Vous avez recruté une main-d'oeuvre que personne ne gère
Chaque agent IA que vous déployez est un travailleur muni d'une clé d'accès à vos systèmes. Il se connecte, lit des données, appelle d'autres services et agit sans qu'une personne ne le surveille. La différence, c'est que personne dans l'entreprise ne le considère comme un membre du personnel, et donc personne ne lui applique les contrôles qu'il appliquerait à un salarié.
Les chiffres sont désormais difficiles à ignorer. KPMG indique que les identités non humaines, c'est-à-dire les comptes de service, les clés API, les identifiants d'automatisation et les agents IA qui tournent au sein de l'entreprise, dépassent les utilisateurs humains dans un rapport pouvant atteindre 80 contre 1 dans les grandes organisations. La recherche du secteur constate que 47 pour cent de ces identités ont plus d'un an sans aucune rotation d'identifiants, et que la grande majorité détiennent bien plus d'accès qu'elles n'en auront jamais besoin.

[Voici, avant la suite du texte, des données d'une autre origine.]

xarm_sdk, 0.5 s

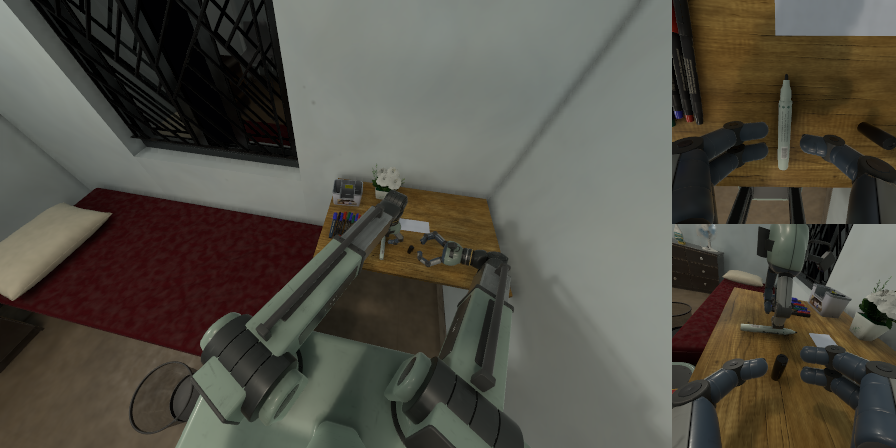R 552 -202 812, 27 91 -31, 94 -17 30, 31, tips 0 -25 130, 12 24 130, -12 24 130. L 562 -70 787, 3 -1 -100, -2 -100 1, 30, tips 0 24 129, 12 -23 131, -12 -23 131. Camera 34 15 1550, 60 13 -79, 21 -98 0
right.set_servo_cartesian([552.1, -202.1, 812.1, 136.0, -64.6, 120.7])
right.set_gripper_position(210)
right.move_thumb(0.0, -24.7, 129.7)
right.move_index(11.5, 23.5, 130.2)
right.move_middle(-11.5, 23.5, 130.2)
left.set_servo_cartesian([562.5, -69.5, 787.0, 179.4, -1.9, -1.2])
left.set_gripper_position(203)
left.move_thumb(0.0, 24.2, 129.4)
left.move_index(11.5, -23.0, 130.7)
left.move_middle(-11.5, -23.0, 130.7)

La chaîne d'approvisionnement des agents est désormais une surface d'attaque
Les agents modernes ne travaillent pas seuls. Ils intègrent des compétences, des extensions et des connecteurs issus de places de marché partagées, chacun étant un paquet ayant accès à vos données et à vos systèmes. Cette commodité est aussi une porte d'entrée. Quand vous installez une compétence, vous héritez de tout ce que son auteur y a placé.
Ce n'est plus théorique. Dans une place de marché de compétences d'agents largement utilisée, des chercheurs en sécurité ont trouvé qu'environ une compétence publiée sur cinq avait été transformée en arme, et que plus d'un tiers présentaient au moins une faille de sécurité, de l'injection d'invite aux secrets exposés. Les agents autonomes représentent déjà environ un incident de sécurité IA signalé sur huit, et la plupart des entreprises déclarent avoir connu au moins un incident lié à un agent au cours de l'année écoulée.
Gouvernez les agents comme vous gouvernez les personnes
La réponse n'est pas de freiner l'adoption, et ce n'est pas un produit de détection de plus greffé après coup. C'est de traiter les identités non humaines avec la discipline que vous appliquez déjà aux salariés: un inventaire complet des agents qui existent, des identifiants qu'ils détiennent et de ce qu'ils sont autorisés à toucher.
Cela suppose le moindre privilège par défaut, une rotation programmée des identifiants, la surveillance de ce que chaque agent fait réellement, et un vrai processus de retrait afin qu'un agent désactivé perde son accès le jour même où il cesse d'être utilisé. Les entreprises qui réussissent cela conservent la rapidité des agents sans hériter d'une surface d'attaque sans gouvernance. Celles qui échouent découvriront que leur plus grande main-d'oeuvre était celle qu'elles n'ont jamais intégrée.